Cotton-polyester pillowcase, baby hair, birch bark, silk scraps, linen scraps, wool, construction paper, 2024.
I often tell the birthers/ parents I sit with after their babies are born, or many years later, that birth stories are organic things- they are shapeshifters, and teachers. Sometimes they are an albatross, or a safety talisman, an archetype, or a tender green thing that needs tending and shelter.
My own birth stories, all three, live woven into the fabric of me, along with the hundreds of other people’s births I have been present at.
This birth braid was a rare opportunity to make a bit of this physical for me. It’s been almost 21, 16, and 13 respectively years since these births and each child’s birth story has grown and transformed as they have become so utterly more “them.”

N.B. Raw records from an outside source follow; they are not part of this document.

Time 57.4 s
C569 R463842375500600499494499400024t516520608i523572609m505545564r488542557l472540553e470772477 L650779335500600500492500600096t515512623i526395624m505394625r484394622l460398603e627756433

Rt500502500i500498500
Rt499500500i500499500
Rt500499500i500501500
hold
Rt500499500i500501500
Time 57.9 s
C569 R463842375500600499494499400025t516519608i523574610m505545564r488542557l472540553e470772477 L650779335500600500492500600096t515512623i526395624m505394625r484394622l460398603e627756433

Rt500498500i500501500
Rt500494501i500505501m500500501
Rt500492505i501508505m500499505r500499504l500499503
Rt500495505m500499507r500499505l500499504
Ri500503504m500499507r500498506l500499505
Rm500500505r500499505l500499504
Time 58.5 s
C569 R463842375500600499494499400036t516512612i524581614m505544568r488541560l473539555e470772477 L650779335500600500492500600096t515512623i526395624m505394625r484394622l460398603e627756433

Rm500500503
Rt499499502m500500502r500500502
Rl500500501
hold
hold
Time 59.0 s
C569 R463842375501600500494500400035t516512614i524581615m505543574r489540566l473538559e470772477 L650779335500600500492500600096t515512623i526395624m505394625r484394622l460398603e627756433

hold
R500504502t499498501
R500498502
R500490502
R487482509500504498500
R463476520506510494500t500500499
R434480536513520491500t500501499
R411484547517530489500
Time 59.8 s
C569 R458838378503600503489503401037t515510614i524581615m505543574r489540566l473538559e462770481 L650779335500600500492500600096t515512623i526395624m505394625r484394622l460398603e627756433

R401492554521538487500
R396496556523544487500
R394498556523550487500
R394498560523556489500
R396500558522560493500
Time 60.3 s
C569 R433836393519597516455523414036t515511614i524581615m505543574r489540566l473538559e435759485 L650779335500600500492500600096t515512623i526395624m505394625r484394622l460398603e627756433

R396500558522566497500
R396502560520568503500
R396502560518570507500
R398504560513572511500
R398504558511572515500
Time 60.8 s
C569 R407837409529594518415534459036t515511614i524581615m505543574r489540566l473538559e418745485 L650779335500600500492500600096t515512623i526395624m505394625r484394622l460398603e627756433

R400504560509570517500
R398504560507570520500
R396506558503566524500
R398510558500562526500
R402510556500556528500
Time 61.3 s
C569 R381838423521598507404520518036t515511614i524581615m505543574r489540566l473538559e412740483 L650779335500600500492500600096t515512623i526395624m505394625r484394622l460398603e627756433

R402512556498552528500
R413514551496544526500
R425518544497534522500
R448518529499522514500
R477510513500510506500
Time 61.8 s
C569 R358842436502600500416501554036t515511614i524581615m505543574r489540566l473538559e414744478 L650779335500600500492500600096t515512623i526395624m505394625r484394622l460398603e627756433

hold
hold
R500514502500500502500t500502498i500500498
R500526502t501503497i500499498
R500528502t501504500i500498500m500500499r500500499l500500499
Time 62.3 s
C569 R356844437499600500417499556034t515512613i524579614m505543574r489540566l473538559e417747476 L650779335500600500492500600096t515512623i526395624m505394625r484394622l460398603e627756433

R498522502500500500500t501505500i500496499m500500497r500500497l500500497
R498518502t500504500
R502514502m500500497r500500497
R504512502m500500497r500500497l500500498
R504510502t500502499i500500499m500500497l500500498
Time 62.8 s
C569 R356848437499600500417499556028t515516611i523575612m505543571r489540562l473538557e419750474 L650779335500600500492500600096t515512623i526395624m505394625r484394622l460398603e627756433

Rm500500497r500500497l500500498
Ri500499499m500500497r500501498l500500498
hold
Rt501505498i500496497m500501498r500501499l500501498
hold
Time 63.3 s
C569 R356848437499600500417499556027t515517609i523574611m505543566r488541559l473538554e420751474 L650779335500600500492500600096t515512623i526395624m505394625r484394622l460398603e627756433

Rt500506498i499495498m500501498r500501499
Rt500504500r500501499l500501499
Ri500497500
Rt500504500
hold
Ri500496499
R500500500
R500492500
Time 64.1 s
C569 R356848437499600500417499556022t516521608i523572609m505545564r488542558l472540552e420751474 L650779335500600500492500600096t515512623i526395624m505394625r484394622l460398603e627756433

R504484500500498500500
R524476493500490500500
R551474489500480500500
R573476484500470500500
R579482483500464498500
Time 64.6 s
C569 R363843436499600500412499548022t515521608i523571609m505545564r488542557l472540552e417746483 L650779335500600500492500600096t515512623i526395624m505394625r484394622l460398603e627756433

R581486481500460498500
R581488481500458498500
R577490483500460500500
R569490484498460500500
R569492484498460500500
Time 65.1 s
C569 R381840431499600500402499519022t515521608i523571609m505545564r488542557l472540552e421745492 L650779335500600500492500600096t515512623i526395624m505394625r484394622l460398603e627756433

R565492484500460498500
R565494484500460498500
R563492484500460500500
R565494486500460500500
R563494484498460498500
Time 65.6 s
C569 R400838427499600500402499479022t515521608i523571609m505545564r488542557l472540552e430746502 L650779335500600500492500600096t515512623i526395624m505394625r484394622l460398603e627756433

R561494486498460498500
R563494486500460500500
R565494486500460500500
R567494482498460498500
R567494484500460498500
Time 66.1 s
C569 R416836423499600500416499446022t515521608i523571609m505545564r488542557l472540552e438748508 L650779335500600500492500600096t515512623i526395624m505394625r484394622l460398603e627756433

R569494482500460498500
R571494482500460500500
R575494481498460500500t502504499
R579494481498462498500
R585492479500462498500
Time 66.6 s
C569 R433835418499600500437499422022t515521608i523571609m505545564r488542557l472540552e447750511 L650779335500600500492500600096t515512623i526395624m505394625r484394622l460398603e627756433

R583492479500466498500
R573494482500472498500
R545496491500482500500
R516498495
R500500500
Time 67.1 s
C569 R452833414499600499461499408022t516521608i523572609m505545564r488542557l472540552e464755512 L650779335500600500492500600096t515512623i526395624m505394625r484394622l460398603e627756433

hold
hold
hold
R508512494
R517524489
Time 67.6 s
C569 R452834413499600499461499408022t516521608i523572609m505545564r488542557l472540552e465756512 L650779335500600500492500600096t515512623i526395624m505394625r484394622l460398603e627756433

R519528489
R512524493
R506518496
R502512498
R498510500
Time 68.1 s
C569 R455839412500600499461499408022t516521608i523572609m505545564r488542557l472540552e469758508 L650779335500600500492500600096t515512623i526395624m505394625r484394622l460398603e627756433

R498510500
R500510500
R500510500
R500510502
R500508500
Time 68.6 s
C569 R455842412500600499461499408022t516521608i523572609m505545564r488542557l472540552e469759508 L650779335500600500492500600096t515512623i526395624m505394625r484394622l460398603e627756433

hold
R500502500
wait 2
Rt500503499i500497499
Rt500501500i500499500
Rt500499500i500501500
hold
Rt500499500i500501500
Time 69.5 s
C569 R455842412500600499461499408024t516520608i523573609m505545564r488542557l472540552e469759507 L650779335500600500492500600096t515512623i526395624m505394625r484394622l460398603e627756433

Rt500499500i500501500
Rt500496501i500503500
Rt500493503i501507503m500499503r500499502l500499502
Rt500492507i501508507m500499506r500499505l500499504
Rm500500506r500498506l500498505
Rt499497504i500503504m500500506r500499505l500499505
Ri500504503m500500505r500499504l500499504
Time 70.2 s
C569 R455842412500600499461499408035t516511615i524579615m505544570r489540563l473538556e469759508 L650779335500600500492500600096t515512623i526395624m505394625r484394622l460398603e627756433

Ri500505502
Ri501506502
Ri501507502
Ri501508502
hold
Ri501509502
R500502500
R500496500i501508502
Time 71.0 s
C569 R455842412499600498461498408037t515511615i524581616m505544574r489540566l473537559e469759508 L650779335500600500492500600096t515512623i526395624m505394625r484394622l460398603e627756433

The first fabric is a cotton polyester pillowcase that I took from my childhood home and to college and my first apartments and finally became the pillowcase on the pillow I brought to the hospital with me when I gave birth to my first child. I recall, in the ER being admitted in labor, being chastised by the medical assistant for putting the pillow on the floor at my feet. That pillow case is in photographs of me and my new baby at home and on the beds and couches where that baby and I slept during periods of houselessness during the first six months of motherhood. That baby was my home.
The second section of the braid is a tangle of materials from the early lives of my second and third children, born (literally at home)into the chaos of an artist mom’s studio/ house. Birch bark gathered on a daily walk with my children, a bit of silk from a textile project done on stolen time, construction paper from a child’s art piece, baby hair, some linen from sewing from before and after they were born, wool from a sweater- this part of my birth braid is more about the amalgam of birthing/nurturing and mothering - the fallow and rebirth of self that happened in those years of alchemy of the mother self, with a tangle of complex gorgeous neurodivergent children. Years later I see us clearly, shaped by loss, grief, creativity and joy.